Machine learning facilitates lecturers in the process of improving online learning courses for students in organizations.
FREMONT, CA: Online courses seem like a savior today because of the rise in the number of college and university students opting for an online class. A look at the survey by the National Center for Education Statistics (NCES) shows that about one-third of students choose at least one online course. In actuality, if it were not for digital education, organizations would have seen a sharp decline in the enrollment.
The online learning industry is emerging stronger than before because of technologies like Machine Learning (ML). The strong point of the system remains in the ability to recognize trends and patterns in the data that help individuals make predictions.
In terms of online learning, systems can be beneficial in several ways.

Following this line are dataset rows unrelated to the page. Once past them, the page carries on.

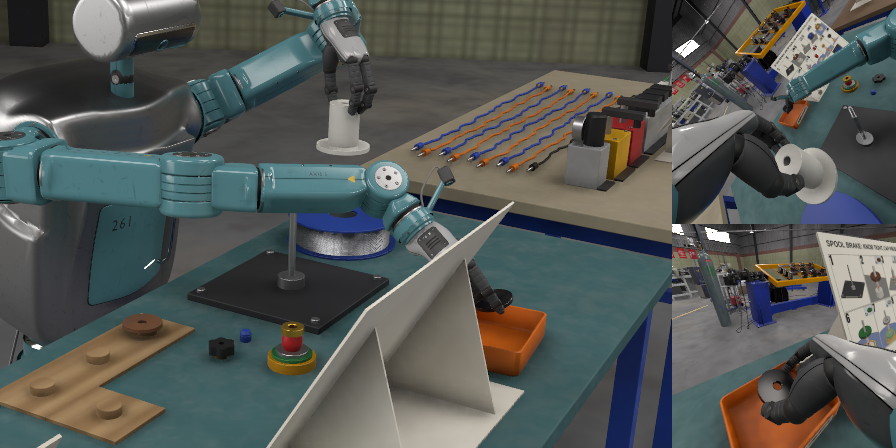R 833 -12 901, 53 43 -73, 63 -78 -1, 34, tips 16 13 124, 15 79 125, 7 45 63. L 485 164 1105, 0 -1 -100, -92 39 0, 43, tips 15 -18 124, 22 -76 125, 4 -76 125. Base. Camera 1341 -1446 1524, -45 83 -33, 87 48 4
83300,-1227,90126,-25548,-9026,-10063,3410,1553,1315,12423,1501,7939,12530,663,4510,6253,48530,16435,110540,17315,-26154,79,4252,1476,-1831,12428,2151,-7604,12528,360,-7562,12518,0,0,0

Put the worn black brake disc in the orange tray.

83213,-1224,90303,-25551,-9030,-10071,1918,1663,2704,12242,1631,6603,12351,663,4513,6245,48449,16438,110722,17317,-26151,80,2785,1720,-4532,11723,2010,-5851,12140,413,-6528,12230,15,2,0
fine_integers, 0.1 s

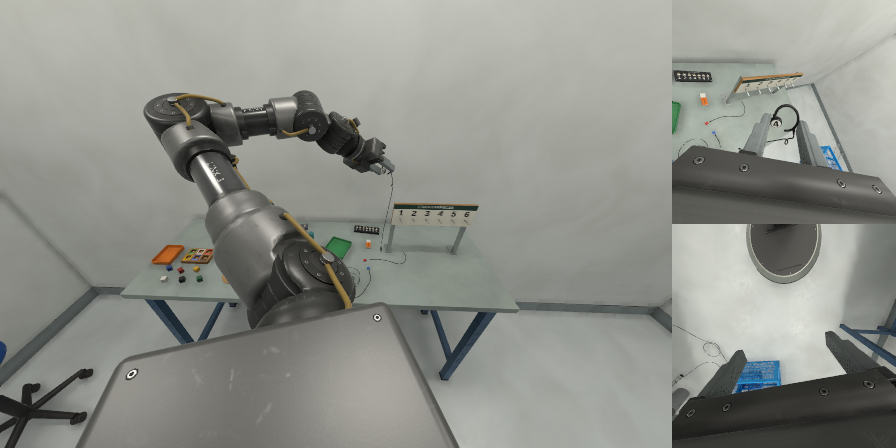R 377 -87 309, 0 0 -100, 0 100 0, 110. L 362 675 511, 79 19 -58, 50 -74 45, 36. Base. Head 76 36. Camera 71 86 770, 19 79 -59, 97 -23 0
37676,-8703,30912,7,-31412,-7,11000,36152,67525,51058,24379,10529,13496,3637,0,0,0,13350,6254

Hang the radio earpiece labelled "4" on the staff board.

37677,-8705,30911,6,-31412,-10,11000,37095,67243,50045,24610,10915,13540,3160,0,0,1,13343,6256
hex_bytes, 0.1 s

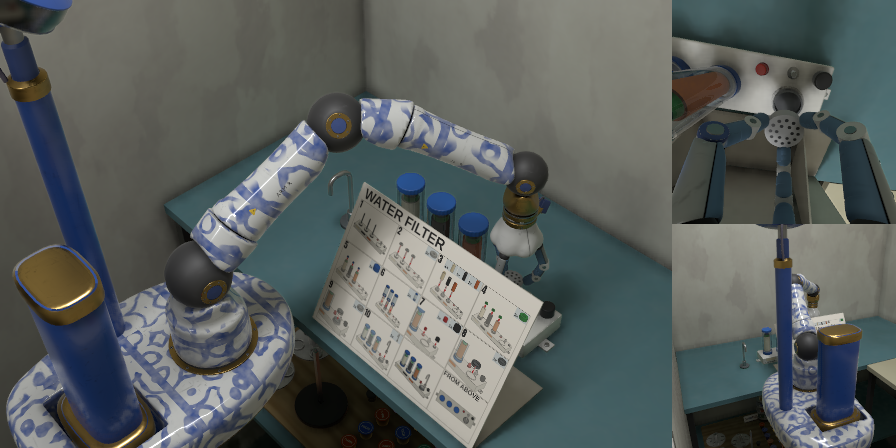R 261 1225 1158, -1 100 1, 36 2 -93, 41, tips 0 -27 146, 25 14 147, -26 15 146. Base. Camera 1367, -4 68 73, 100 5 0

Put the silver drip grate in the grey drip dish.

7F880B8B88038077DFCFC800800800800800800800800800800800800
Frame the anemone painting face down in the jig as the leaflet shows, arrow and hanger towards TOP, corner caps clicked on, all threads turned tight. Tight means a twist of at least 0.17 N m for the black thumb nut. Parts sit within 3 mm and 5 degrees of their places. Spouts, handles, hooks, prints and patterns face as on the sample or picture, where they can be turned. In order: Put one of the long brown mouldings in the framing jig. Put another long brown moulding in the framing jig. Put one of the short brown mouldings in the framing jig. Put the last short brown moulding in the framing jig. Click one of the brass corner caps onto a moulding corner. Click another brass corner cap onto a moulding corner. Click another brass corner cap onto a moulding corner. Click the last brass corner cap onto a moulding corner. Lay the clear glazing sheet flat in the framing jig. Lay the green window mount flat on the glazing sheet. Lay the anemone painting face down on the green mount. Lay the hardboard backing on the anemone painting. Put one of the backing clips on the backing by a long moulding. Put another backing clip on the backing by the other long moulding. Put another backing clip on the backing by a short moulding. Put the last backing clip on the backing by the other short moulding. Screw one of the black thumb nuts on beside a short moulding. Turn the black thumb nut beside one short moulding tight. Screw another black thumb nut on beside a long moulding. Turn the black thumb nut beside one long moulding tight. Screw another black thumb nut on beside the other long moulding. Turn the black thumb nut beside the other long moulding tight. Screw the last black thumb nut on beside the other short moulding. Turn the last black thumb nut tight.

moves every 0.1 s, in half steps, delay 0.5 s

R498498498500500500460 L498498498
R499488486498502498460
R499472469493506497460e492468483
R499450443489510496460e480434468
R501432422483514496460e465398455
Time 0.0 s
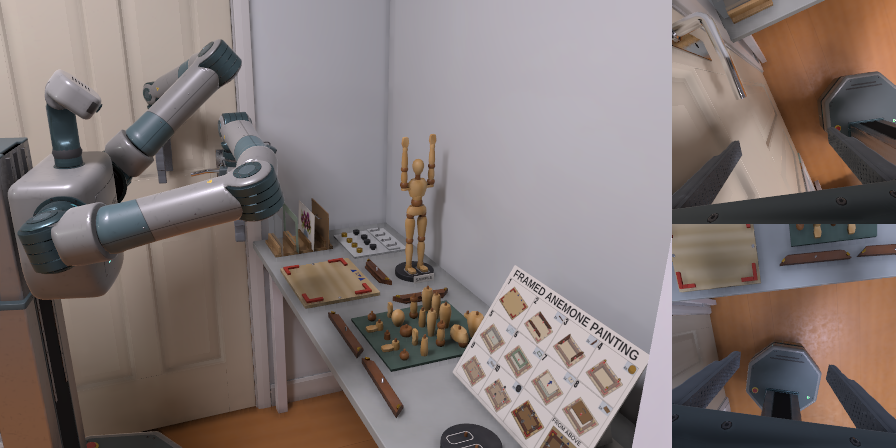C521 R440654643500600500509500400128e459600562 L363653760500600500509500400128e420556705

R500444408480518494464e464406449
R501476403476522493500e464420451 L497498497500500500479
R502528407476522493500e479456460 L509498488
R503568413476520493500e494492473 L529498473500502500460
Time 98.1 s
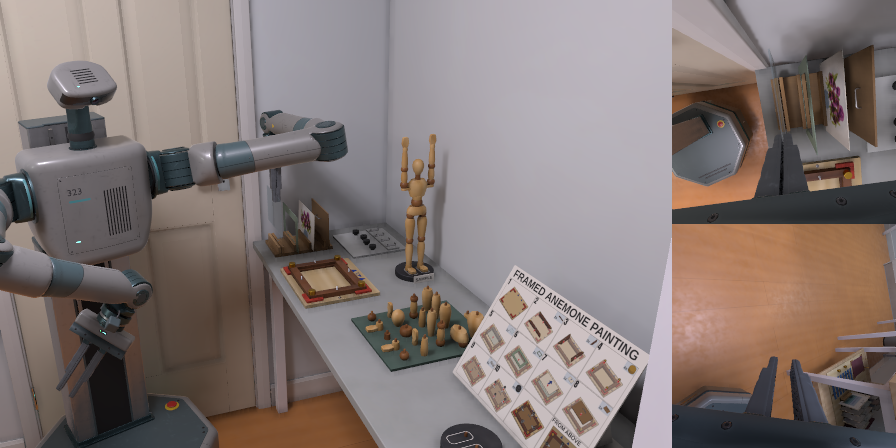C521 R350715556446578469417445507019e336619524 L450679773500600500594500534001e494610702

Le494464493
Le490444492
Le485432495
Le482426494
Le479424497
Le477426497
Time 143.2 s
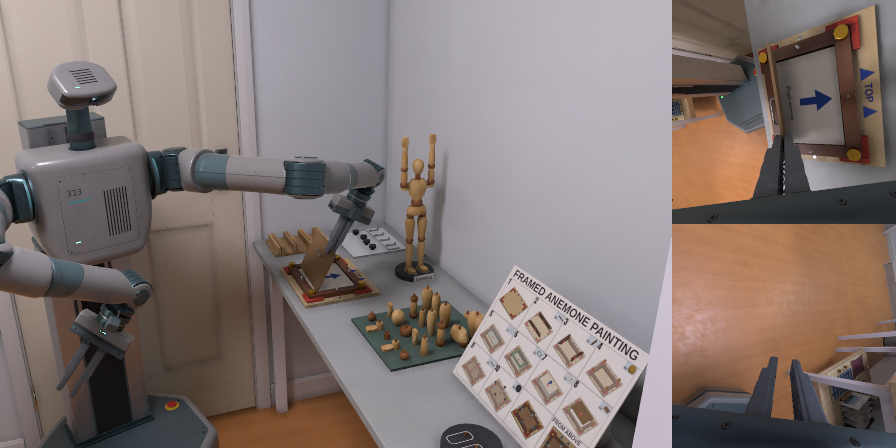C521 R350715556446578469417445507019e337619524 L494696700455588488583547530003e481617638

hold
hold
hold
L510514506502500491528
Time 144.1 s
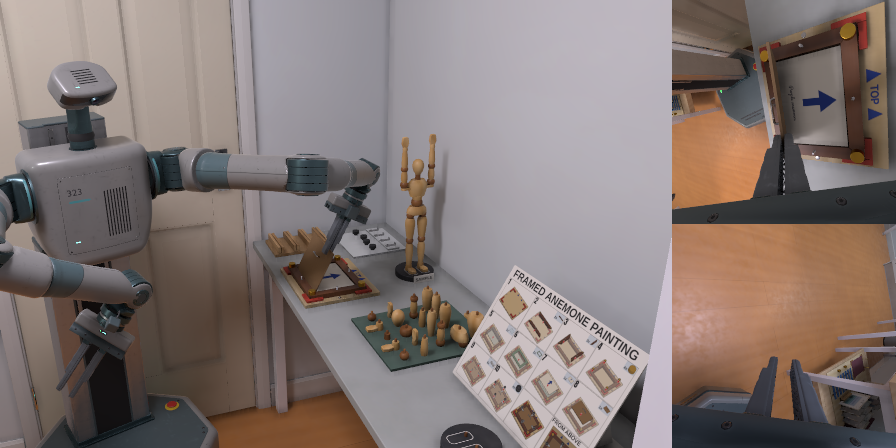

The algorithms used in machine learning can use the patterns to predict outcomes. For instance, ML can identify learners struggling with a concept, and the system consequently adjusts the e-learning subject to provide additional and more detailed information to assist the student. Online learners who have difficulty with basic concepts can receive less advanced course material to catch up with the theory. On the other hand, students who progress rapidly can receive advanced study material.
Mechanize Time-Consuming Organizational Tasks
ML frees administrators and lecturers from time-consuming jobs. For example, ML algorithms help educators in automating the way the content is delivered and also manage the preparation time. To frame coursework and provide online resources is a tedious task, but ML makes the job easy in place of time-consuming.
In online courses where the student’s strength is more, it becomes impossible for educators to provide feedback to every student. With ML algorithms, the system can track a learner’s progress and provide targeted feedback in the form of revised coursework to help students thrive in their studies.